As with last week, the EUR/USD settled around the 1.1266 support level. The euro is still weak amid the European countries' renewed demand for lockdowns, which add to the suffering of the Eurozone economy.
There are no major reports due from the Eurozone this week, so the release of the ZEW Survey of Economic Sentiment could be a catalyst. Readings from Germany and the entire region anticipate a decrease in optimism, which could be bearish for the EUR. After that, the US will release its CPI numbers, and dips in price pressures are also in focus. The headline reading could drop from 0.9% to 0.7% while the core reading could drop from 0.6% to 0.5%. Weaker-than-expected results could undermine the Fed's toughened hopes for mid-2022, which could affect the US currency. On the other hand, strong data could increase the attractiveness of the US dollar, which can already benefit from safe haven flows these days.
The EUR/USD pair had previously slipped to new 2021 lows under the 1.12 figure before the discovery of the latest mutant strain of the coronavirus that ignited a fire in assets and risk currencies in late November, triggering a wave of automatic demand for lower funding coins. Commenting on this, Tim Riddell, macro strategist at Westpac in London says, “Omicron caused a sharp unwinding of its FX financing deals which included shorts in both the yen and the euro. This was even more prominent against risk-correlated currencies, such as the Australian dollar.”

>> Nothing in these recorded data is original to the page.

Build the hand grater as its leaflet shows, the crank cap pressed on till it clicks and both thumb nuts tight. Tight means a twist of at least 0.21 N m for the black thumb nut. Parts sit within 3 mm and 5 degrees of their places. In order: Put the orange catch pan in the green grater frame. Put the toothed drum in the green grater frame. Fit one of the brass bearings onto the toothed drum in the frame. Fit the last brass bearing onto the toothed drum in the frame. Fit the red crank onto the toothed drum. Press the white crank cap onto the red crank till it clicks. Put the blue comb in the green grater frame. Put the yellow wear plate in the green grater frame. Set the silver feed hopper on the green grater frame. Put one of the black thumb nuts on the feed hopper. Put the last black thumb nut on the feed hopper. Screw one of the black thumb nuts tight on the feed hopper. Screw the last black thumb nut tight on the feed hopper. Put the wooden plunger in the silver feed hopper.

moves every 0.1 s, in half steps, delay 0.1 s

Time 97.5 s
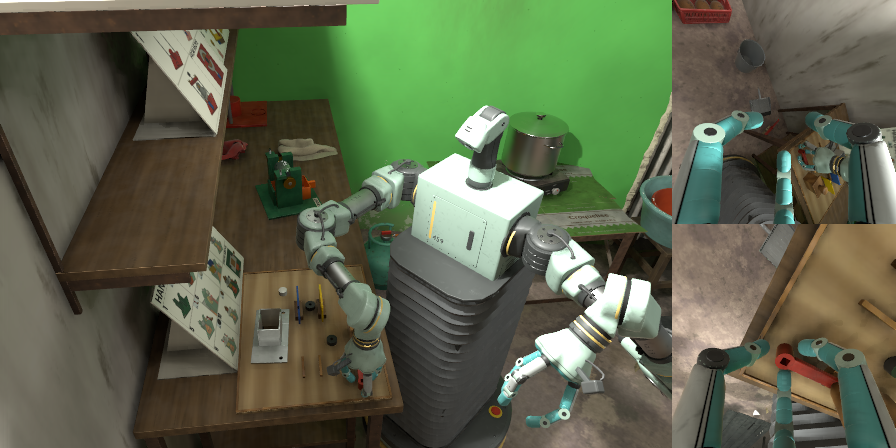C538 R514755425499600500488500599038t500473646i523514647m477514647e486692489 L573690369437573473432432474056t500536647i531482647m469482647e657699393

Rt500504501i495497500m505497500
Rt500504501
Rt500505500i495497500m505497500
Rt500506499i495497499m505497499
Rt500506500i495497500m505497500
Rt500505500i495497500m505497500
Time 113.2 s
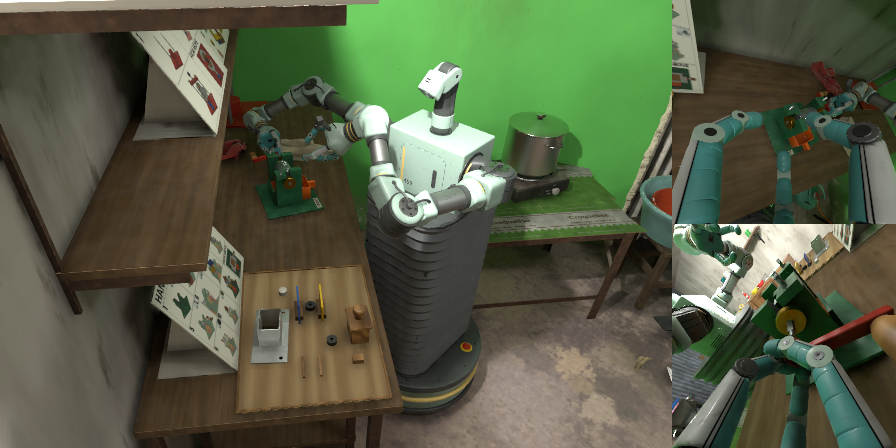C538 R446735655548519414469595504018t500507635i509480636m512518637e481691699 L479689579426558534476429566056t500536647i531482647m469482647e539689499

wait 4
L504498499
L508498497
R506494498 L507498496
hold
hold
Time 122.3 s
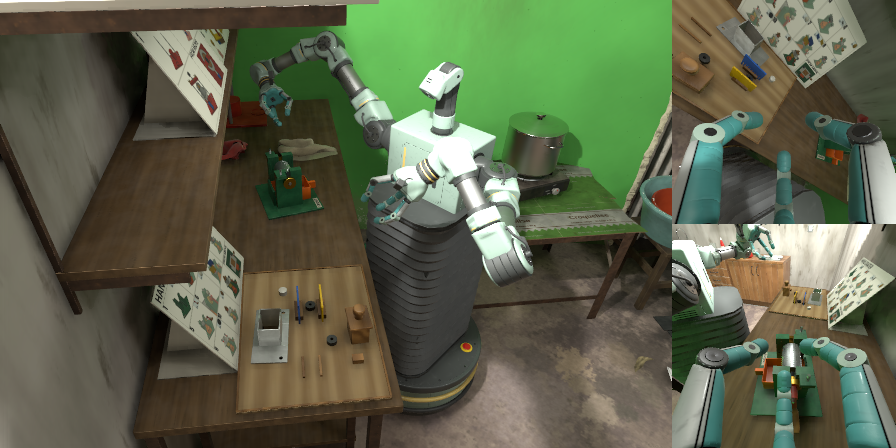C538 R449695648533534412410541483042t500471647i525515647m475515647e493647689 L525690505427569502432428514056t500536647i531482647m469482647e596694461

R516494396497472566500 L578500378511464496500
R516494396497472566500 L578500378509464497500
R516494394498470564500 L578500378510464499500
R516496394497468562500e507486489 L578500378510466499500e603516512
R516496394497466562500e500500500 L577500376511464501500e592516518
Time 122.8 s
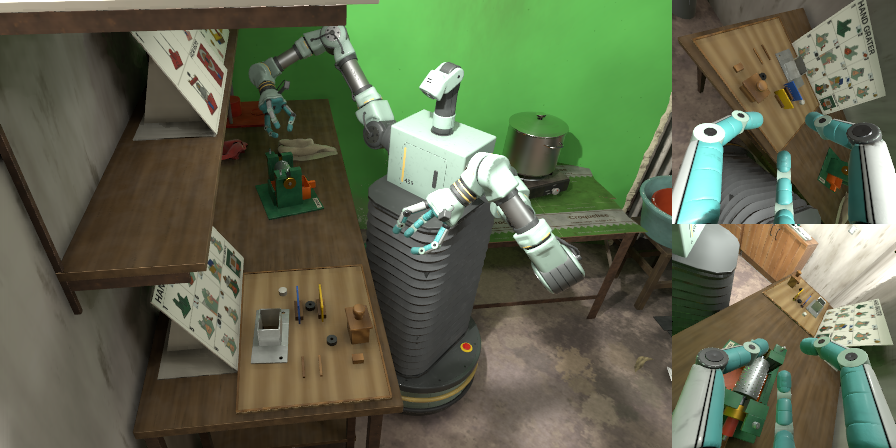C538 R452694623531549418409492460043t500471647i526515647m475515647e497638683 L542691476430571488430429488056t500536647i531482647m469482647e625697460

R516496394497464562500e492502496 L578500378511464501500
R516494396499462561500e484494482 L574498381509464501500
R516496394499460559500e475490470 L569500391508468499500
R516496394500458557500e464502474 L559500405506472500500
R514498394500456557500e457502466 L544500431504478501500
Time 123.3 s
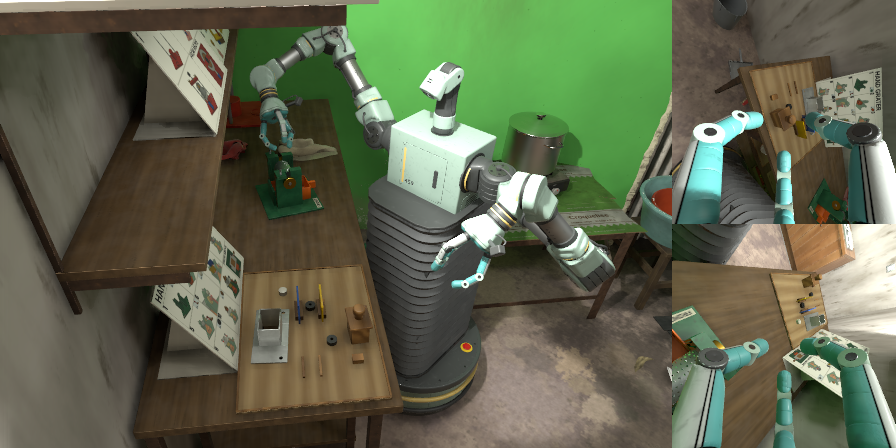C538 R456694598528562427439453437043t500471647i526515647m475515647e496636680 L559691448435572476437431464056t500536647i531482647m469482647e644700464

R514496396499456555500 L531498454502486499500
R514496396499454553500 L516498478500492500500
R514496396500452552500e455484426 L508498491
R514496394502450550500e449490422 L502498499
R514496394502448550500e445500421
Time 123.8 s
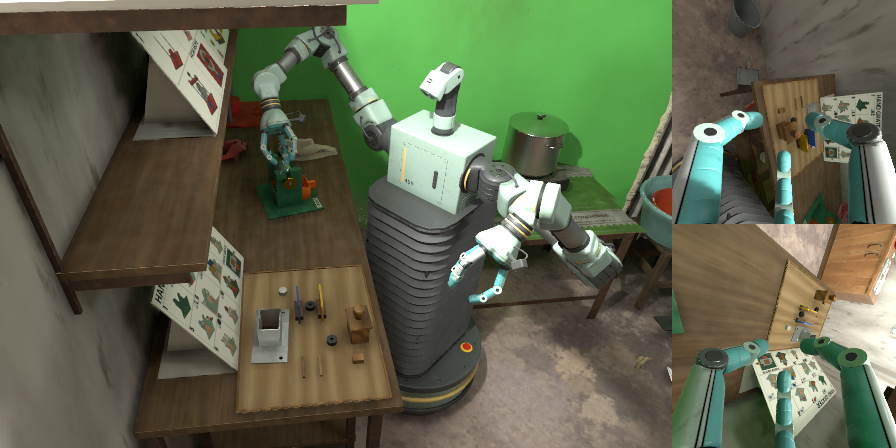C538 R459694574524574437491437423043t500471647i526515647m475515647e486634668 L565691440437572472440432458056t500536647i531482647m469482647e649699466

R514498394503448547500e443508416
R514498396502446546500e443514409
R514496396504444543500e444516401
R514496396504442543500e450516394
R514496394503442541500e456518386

“EUR/USD may face another temporary pressure towards 1.14, but our tendency will be to retest the 1.1200 support, if not towards the 1.1000-50 region, before the ECB meeting,” Riedel and colleagues wrote in a research briefing last Thursday.
With the euro being sold heavily earlier in the year by investors seeking to fund bets on higher-yielding currencies or simply those who offer higher yield opportunities for other reasons, it was the first and most important benefit of investors as investors began to take risk off the table in late November. While these global market factors were instrumental in saving the euro from moving continuously below the 1.12 support, they were not the only drivers of the euro's recent performance, as last week's Eurozone inflation numbers seem to have had some impact.
The EUR/USD formed lower tops linked to a descending trend line that has been steady since June of this year. There may be another decline to this resistance level. The Fibonacci retracement tool shows that the 61.8% level is close to the trend line around the 1.1500 key psychological mark. The price is already testing the 38.2% Fibonacci resistance at 1.1374 while the 50% Fibonacci close at 1.1439.
So far the 100 SMA is still below the 200 SMA to confirm that the general trend has turned bearish and that the downtrend is more likely to resume than reverse. The gap between the indicators is widening to reflect increased selling pressure. However, the RSI is only moving higher to show that buyers can come back from here and have plenty of room to push the EUR/USD higher. The stochastic is also halfway up towards an overbought area, so buyers can take control for a longer period.
If any of the Fibonacci levels hold as resistance, the EURUSD may resume sliding to the swing low around 1.1163 or lower.